The lesson: the weakness wasn’t in the model’s vocabulary, it was in its ability to apply that vocabulary consistently in a messy trade‑off.


This isn’t just about hacking

The same pattern appears any time we ask AI to make hard choices in the real world.

Picking the “best” stock

Ask a model what makes a good long‑term investment and it will give you a solid list: valuation, cash flow, risk, diversification, time horizon.

Ask it to write up Company A vs. Company B and you might get something that looks a lot like a research note.

But now say: “Here are 30 plausible stocks. I’m putting most of my savings into one of them. Which should I choose?”

You’ve moved from explanation to decision. The model now has to weigh noisy, conflicting signals, reason about risk, and deal with uncertainty. In practice, LLMs tend to fall back on shallow patterns - well‑known names, exciting narratives, language that correlates with “strong buy” - rather than the disciplined, probabilistic reasoning that good investors use.

Again: no problem describing what a good stock looks like; real trouble reliably acting on that description when the choice is nontrivial.

Complex decisions in healthcare

In medicine, large language models can summarize guidelines, list possible diagnoses, and outline treatment options in clear, professional prose.

However, studies show that when cases are complex - multiple conditions, conflicting risks, unusual presentations - models often miss edge cases, overlook interactions, or sound overconfident where a good clinician would be cautious.

Doctors don’t just know “the right answer” from a textbook. They know when to bend the rules, when to say “this is weird,” and when to get a second opinion. LLMs are much weaker at that kind of flexible, situational judgment.

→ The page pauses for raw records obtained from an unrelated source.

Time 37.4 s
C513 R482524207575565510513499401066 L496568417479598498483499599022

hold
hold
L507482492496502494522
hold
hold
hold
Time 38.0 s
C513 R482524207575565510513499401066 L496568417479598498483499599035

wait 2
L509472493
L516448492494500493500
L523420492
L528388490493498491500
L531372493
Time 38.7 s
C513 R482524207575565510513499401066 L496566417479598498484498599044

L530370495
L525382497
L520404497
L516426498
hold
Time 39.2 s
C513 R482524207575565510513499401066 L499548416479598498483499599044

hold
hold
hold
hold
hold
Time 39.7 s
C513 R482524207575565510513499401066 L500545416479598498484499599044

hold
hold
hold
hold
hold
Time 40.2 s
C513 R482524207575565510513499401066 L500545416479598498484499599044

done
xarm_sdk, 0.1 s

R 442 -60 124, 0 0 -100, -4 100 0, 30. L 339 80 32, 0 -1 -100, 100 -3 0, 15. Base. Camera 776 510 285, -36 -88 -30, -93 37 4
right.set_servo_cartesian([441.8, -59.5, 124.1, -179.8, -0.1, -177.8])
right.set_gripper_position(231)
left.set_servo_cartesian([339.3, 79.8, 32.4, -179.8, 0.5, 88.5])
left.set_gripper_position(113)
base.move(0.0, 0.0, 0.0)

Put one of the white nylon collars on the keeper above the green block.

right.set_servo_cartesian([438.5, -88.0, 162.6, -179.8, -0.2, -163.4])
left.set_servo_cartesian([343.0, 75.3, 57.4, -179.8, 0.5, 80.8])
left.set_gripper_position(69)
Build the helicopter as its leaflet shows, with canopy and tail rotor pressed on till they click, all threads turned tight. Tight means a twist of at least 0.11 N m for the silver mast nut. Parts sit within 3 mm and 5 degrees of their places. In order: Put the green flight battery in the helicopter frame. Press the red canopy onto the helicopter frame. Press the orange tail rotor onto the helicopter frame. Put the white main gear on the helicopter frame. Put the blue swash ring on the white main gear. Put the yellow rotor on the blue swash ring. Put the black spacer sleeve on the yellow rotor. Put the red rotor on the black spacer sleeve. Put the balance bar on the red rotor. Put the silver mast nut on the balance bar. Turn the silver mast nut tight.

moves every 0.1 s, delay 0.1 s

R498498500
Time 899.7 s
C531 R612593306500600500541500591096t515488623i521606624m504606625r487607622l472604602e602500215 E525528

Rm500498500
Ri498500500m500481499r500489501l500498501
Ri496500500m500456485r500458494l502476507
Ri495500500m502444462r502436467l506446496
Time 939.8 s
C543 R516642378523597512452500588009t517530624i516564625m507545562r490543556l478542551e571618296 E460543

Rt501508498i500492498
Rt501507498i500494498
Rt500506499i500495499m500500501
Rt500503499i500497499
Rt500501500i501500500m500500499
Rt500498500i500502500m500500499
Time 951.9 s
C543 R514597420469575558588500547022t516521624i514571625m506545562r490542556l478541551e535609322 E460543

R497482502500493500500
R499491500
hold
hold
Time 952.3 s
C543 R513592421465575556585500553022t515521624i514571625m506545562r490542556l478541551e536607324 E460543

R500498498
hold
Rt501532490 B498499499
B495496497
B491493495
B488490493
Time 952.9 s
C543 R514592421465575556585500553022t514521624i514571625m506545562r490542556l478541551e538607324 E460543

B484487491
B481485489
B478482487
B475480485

They can perform well on standard cases but falter on exactly the messy scenarios where human expertise matters most.

Strategic and risk decisions in business

Ask an AI “What should we consider before entering a new market?” and you’ll get a respectable checklist: regulation, competition, supply chains, culture, politics.

Ask it to pick between three concrete expansion plans, each with different risks, timing, and dependencies, and you’re back in Hutchins’ world: the model can talk about the right factors but may not reliably weigh them. It doesn’t really know how your company handles risk, how much pain you can tolerate, or which tail risks you absolutely cannot afford.

It can produce convincing narratives; that doesn’t mean it’s making sound bets.


Why this keeps happening

Under the hood, today’s LLMs are pattern machines. They’re extraordinarily good at imitating how experts talk about decisions because they’ve ingested so much expert‑like text.

But robust decisions require more than talk:

  • A stable way to weigh conflicting criteria.
  • The ability to recognize when a case is unusual.
  • A sense of uncertainty and the discipline to say “I don’t know.”

Current models don’t do this reliably. They can simultaneously:

  • Produce an excellent explanation of what “good” looks like in a domain.
  • Fail to behave in line with that explanation when asked to choose between real options.

That’s exactly what Hutchins saw with vulnerabilities, and it is exactly what we should expect in finance, healthcare, and strategic planning if we hand over high‑stakes decisions too quickly.


So how should we actually use AI?

The lesson isn’t “don’t use AI.” It’s “use it in the right layer of the stack.”

The most effective pattern looks like this:

  • Humans define what matters and how trade‑offs should be made.
  • We build frameworks and guardrails that encode that reasoning: scoring rules, constraints, escalation paths.
  • We let the AI do what it’s great at: exploring options, summarizing evidence, spotting patterns, generating scenarios.

In other words, treat AI as a powerful analysis and storytelling engine inside a human‑designed decision system - not as the decision‑maker itself.

Hutchins’ experiment is a concrete reminder: if you give an LLM a pile of complex options and ask it to pick “the best,” you might get something that sounds expert. That doesn’t mean it is.